Kultur : Gähnen einer Ehe

Lars Noréns „Distanz“: Uraufführung im Studio der Berliner Schaubühne

Peter Laudenbach

Mit Lars Noréns Gesellschaftspanorama „Personenkreis 3.1“ eröffnete Thomas Ostermeier vor bald sechs Jahren die neue Schaubühne. Der schwedische Dramatiker ist inzwischen aber wieder zu den depressiven, kleinen Stücken aus dem gehobenen Bürgertum zurückgekehrt – zu den modernisierten Nachfolgemodellen von Albees „Virginia Woolf“- Personal, zu den Updates eines gut funktionierenden Genres.

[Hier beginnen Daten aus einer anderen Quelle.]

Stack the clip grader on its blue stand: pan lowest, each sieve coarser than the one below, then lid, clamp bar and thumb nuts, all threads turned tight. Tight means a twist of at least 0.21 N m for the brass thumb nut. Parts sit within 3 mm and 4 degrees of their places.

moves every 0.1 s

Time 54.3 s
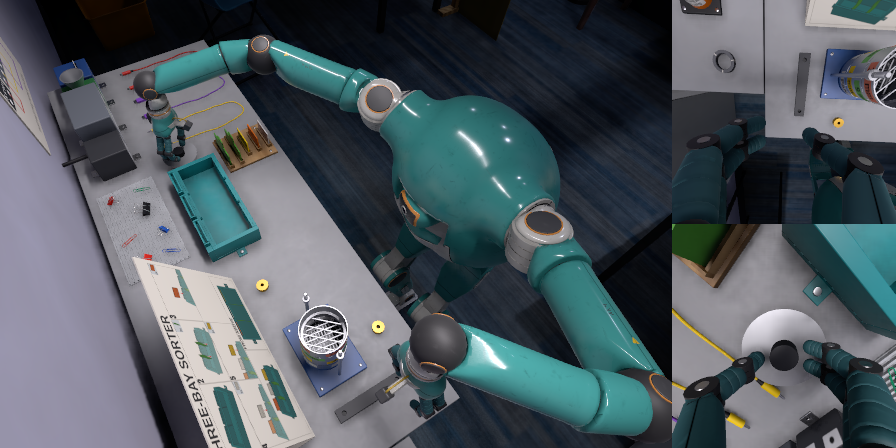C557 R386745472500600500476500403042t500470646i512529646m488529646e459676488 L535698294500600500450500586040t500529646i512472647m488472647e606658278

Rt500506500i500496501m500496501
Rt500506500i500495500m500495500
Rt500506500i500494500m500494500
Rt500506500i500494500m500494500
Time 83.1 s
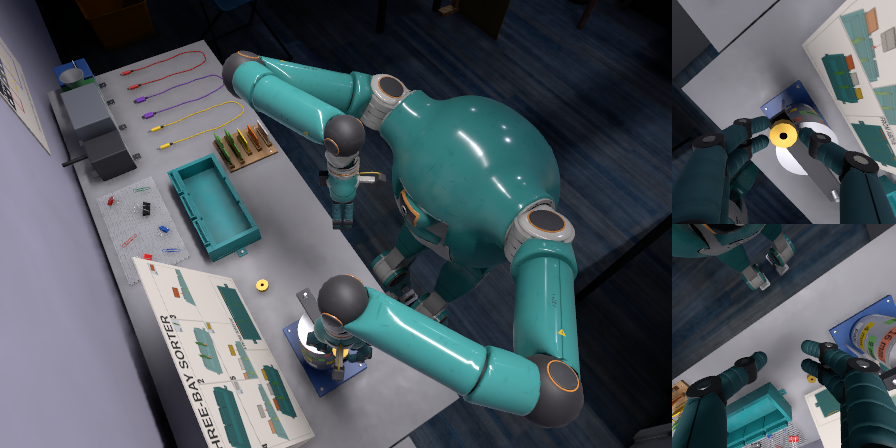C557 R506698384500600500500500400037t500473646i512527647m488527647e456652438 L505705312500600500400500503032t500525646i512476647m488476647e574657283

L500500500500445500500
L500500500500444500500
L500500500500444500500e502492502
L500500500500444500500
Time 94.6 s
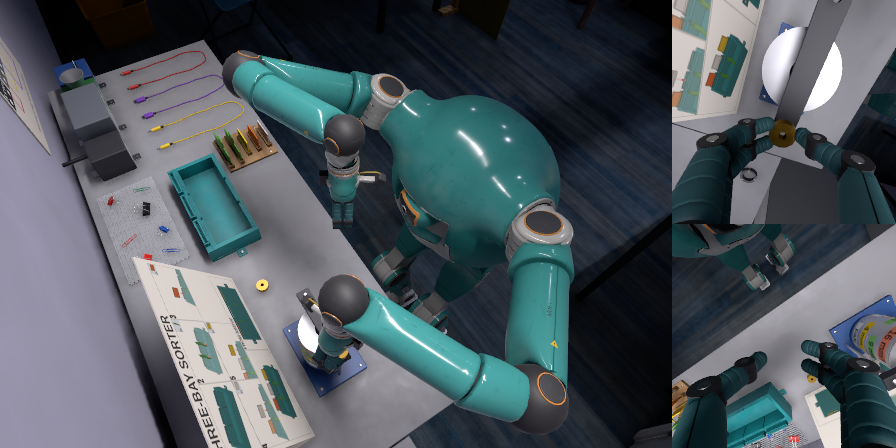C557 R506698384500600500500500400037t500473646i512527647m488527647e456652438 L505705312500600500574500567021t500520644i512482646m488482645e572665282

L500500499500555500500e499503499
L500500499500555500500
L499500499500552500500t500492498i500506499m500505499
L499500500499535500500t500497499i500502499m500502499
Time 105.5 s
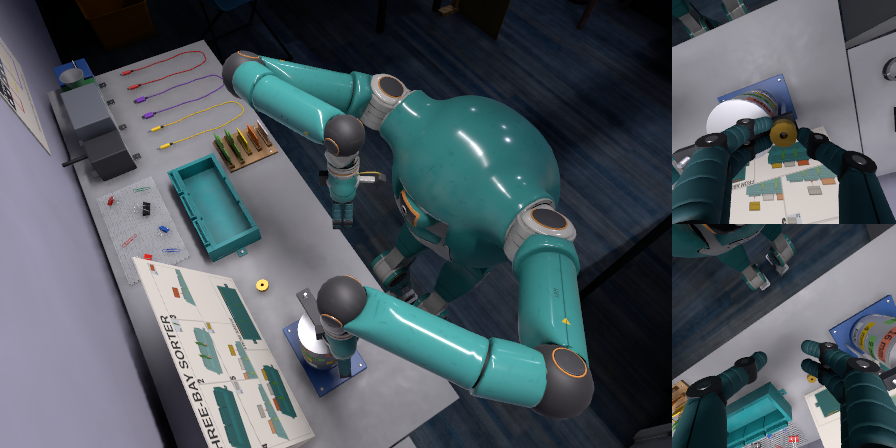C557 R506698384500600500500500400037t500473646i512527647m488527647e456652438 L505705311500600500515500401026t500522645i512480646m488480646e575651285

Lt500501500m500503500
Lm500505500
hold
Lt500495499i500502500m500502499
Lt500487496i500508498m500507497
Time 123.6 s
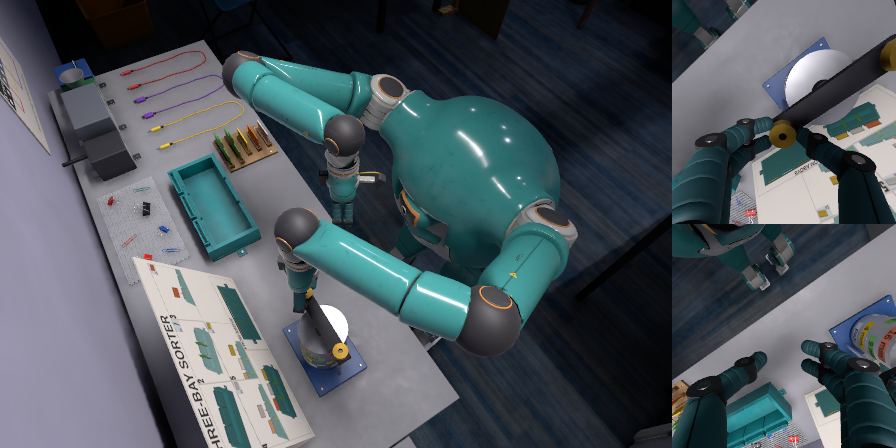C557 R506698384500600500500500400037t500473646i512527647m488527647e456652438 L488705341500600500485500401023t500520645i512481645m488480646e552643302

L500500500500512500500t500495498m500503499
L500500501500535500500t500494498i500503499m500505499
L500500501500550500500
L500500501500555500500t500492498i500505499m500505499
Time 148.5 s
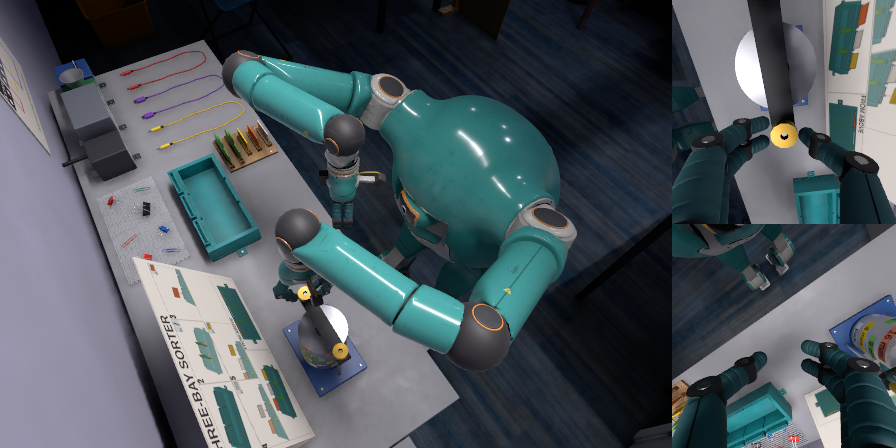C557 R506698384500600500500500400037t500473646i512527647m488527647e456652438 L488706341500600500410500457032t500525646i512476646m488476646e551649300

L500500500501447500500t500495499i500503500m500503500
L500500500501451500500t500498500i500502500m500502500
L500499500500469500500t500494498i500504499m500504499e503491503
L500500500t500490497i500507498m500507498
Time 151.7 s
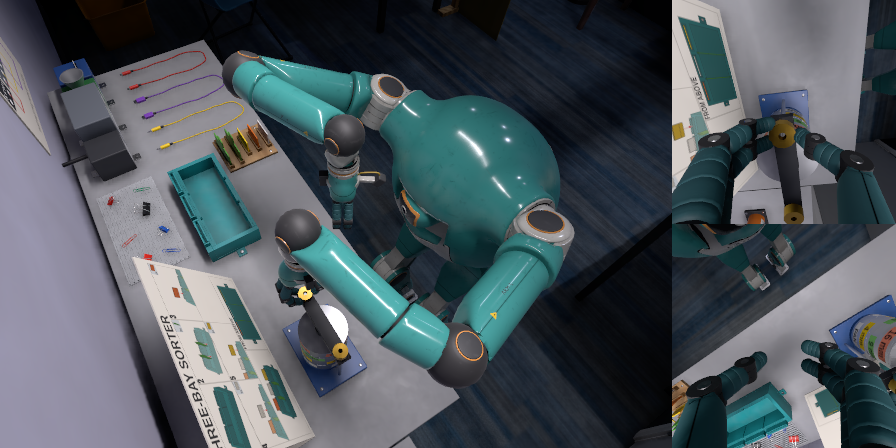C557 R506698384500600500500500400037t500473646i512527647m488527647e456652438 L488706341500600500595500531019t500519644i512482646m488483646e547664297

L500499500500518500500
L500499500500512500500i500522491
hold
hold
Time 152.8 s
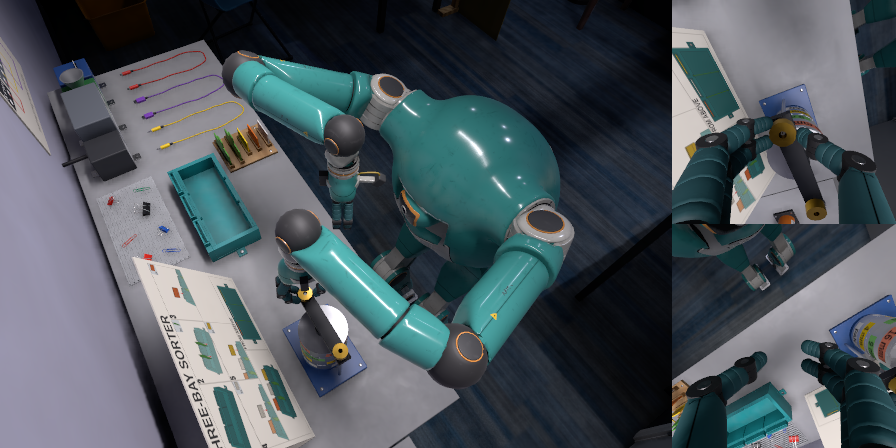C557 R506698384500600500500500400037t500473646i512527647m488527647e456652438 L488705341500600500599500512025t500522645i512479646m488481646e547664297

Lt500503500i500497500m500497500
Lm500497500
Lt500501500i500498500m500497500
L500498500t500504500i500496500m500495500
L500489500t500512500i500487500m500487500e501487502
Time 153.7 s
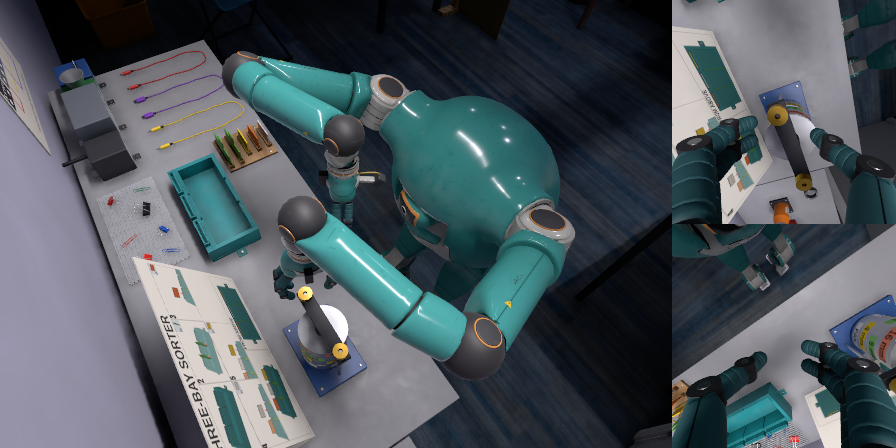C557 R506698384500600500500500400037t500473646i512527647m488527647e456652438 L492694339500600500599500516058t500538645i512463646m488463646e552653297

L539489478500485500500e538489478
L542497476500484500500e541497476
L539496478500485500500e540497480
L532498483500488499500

In „Distanz“ begegnen wir wieder zwei Paaren, die auf den ersten Blick wie die üblichen Ehe-Opfer wirken: Normal verrohte Beziehungsinsassen. Enrico Stolzenburg hat die Uraufführung in der neuen „Studio“-Reihe der Schaubühne ohne unnötige Komplikationen abgewickelt. Kristoffer, ein herrischer Spießer mit Bügelfalten und ohne den Ehrgeiz, ein sympathischer Mensch zu sein (Falk Rockstroh), hat seine Gattin Hanna (Cristin König) fest im Griff: Kaum kann ihr Dauerlächeln die latente Panik überspielen. Ihr Geplapper ist nichts als die Außenseite ihrer Angst vor seinen cholerischen Schüben.

Auch das zweite Paar, der pummelige Tomas (David Ruland) und die sich gerne lasziv räkelnde Eva Lena (Christina Geiße) führt vor, wie Stumpfsinn, Lieblosigkeit und gelegentliche Hormonausschüttungen als Beziehungskitt funktionieren. So weit, so genreüblich. Aber die saturierten Achtziger sind vorüber, wir sind ein paar Jahre und Kriege weiter. Nicht mehr die Wohlstandsdepression wird liebevoll besichtigt, sondern die seelischen Kollateralschäden der neuen Weltordnung. Kristoffer und Tomas sind keine normalen Angestellten in irgendeinem gesichtslosen Großkonzern, sie sind Polizisten und erinnern sich beim Bier gern an ihre Bürgerkriegseinsätze in Bosnien. Ob sie für die UNO, die KFOR oder eine paramilitärische Miliz kämpften, bleibt offen. Klar wird nur, dass der Kriegseinsatz das Aufregendste war, was sie bisher erlebt haben.

Von diesen Erinnerungen zehren sie. Das Problem dieser Konstruktion, die die breitbeinig ausgekosteten Kriegserinnerungen ins banale Gerede einsickern lässt, ist ihre komplette Vorhersehbarkeit und Eindimensionalität. Die Schlusspointe wirkt nur noch wie der angestrengte Versuch, ein routiniert runtergespultes Stück mit einem Hauch Horror zu verzieren. Wenn die Männer nicht gerade ihre Frauen runterputzen, gönnen sie sich, wie wir am Stückende erfahren, den Besuch in einem besonderen Freizeitpark, in dem die Folter und Demütigung von Gefangenen zum Vergnügungsprogramm gehört. Was als Stück über die Banalität des Bösen intendiert ist, kippt in die wenig originelle Ausbeutung realen Schreckens.

Wieder heute und 31. 10. und am 2. 11.